In the interest of shopping smarter in 2022, what does “shopping smart” mean to you? What are tips for keeping yourself accountable to it?

“I’d say it’s doing a bit of homework, if you can, and researching every brand before you give them your hard-earned cash. The Good On You app is really handy for that. And if a brand doesn’t have the info you want, ask them questions! Where are their clothes made, and who by? Are they paid a living wage? What about their fabric? Sadly most of the time if they’re not telling you straight up, it’s because they don’t want you to know. I’d also suggest living by the #secondhandfirst rule, if you can, which means only buying brand-new clothes as a last resort. Always check resale sites and charity shops first, or consider rental instead of buying (especially for partywear), or just borrowing it off a mate instead.

“Finally, try to get a handle on the difference between ‘like’ and ‘want’ and ‘need’. Obviously, we all buy fashion that we don’t strictly ‘need’—that’s fashion’s whole deal. But sometimes there’s nothing more depressing and guilt-inducing than buying something gorgeous that you know deep down you’ll barely wear—often because it’s designed for a life you don’t lead or a person you’re just not. Try to think of fashion as an art form instead of an everyday essential. Just because you love a dress on the hanger (or on Instagram!), it doesn’t mean it automatically deserves a place in your life.”

vanessa barboni hallik

Photo: Courtesy of Vanessa Barboni Hallik

In what ways (if at all) is the conversation around conscious consumerism unique in 2022? And what should we, as shoppers, be aware of going into a new year?

“We are at a tipping point for the planet and what used to be a bonus is now an imperative. Within this frame, I believe that two main forces are driving a new era of conscious consumerism. First, resale is reigniting the concept of clothing as an asset. And second, traceability and transparency are going to fuel a new era of brand accountability.

“Both of these are great news on the waste and environmental front, however they do not necessarily address one of the undercovered issues in fashion, which is human welfare and the fact that the vast majority of the people who make clothing do not earn a living wage. In my view, questions from customers are incredibly powerful and I suggest that if shoppers focus on only one it would be: was the person who made this item paid a living wage?”

What’s one of the most important habits consumers can unlearn in 2022? And what’s a more intentional habit we can replace it with?

“Turning away from inconvenient truths. Your engagement is incredibly powerful, and it doesn’t have to mean walking away from your favorite brands, just engaging them.

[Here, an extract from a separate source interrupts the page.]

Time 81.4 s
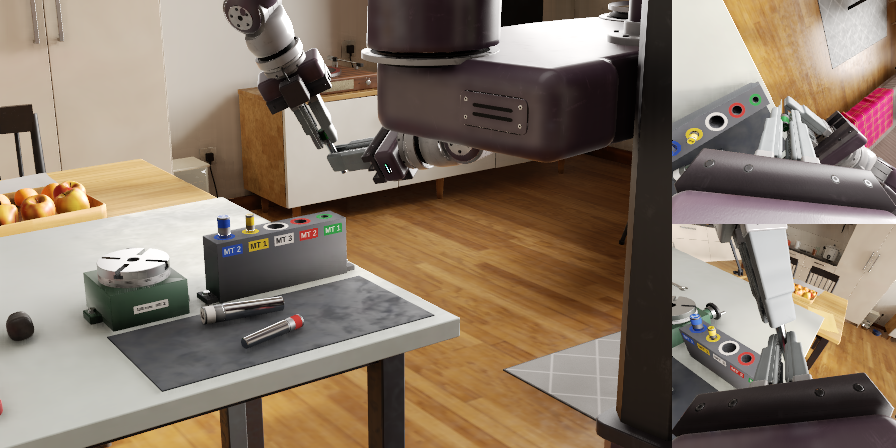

“Commit to staying curious and asking questions of brands you buy from. In addition to the ‘living wage’ question I mentioned, as an analogy, try taking the concept of farm-to-table and apply it to clothing, asking where the materials were sourced from and why. Most often, brands won’t have the answer, but the fact that you are asking will spark important questions for them and let them know you care.”

In the interest of shopping smarter in 2022, what does “shopping smart” mean to you? What are tips for keeping yourself accountable to it?

“Think about each piece as an asset. Will it retain its quality, relevance, and value over years? Can you resell it? In addition to being obsessive about sourcing, these are the questions I ask of myself. And other than T-shirts and similar items worn close to the body, I do not buy anything I do not intend to keep for years and could not resell.”